30 Temmuz Pazartesi günü duruşma salonu konuklarımızın arasında Melike Demirağ da vardı.
Cuma günkü gergin duruşmanın ardından, pazartesi günü izleyici bölümünde daha geniş bir yelpazenin olabileceğini düşünmüştüm ama, daha birkaç gün önce koğuş arkadaşım Barış Pehlivan’la adını andığımız Sevgili Demirağ aklıma gelmemişti.
Sabah duruşma başlamadan 5-10 dakika önce sanıklar ve izleyiciler farklı kapılardan salona alınıyor. Mahkeme heyeti gelene dek 5-6 metre mesafeden bağırarak sohbet ediliyor.
Melike Hanım’la sıcak bir selamlaşmadan sonra, “Arkadaş” şarkısına gönderme yapmak için şunu demeye hazırlanıyordum:
“Arkadaşlar, salona en eski-meyen arkadaş geldi!”
Demirağ daha önce davranıp “Ben bir şarkı söylemek istiyorum” dedi.
Hepimiz sustuk... Demirağ söyledi:
“Bir kıvılcım düşer önce, büyür yavaş yavaş
Bir bakarsın volkan olmuş, yanmışsın arkadaş
Dolduramaz boşluğunu ne ana ne gardaş
Bu en güzel, bu en sıcak duygudur arkadaş
Ortak olmak her sevince, her derde, kedere
Ve yürümek ömür boyu, beraberce, el ele
Olmasın hiç o ta içten gülen gözlerde yaş
Bir gün gelip, ayrılsak bile seninle arkadaş”
***
Salonun havası şarkıyla birlikte tümüyle değişti. Bambaşka bir iklim oluştu. Sanki bir buluşma yerindeydik. Müziğin gücü salonda biriken her şeyi silip süpürmüştü.

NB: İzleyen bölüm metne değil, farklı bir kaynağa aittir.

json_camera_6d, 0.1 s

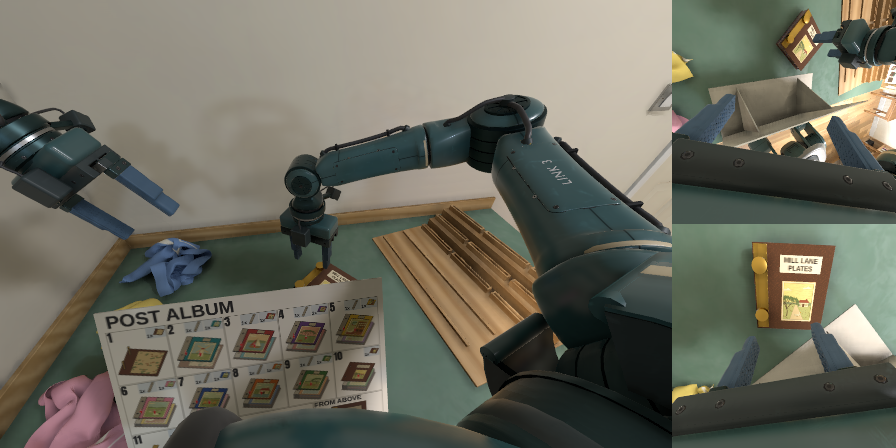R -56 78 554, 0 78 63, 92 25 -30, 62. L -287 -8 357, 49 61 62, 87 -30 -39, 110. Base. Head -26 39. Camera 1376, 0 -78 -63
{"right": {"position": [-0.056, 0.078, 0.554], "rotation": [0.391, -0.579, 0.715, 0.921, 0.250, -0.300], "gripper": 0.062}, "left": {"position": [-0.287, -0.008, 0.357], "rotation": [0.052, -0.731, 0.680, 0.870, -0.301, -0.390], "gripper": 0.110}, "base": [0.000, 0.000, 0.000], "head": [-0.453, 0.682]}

Demirağ’a hepimiz teşekkür ettik. Hissettiklerimizi aklımıza gelen ilk sözcüklerle paylaştık.
12 Eylül’ün o en karanlık günlerinde ışıyan “Arkadaş” şarkısı, ikinci 12 Eylül’den, yani 12 Eylül 2010 referandumundan sonra şekillenen “yargıtatörlük” salonlarında bir kez daha yankılandı.
Ve bir kez daha gördük...
Türküleri yakanlar, yasaları yapanlardan daha güçlüdür.
Sonradan öğrendim ki Melike Demirağ’ın Silivri’ye gelme kararı da, geldikten sonra yaptığı açıklamalar da sosyal medya ortamında çok tartışılmış. Demirağ kendisini en güzel şekilde ifade etmiş.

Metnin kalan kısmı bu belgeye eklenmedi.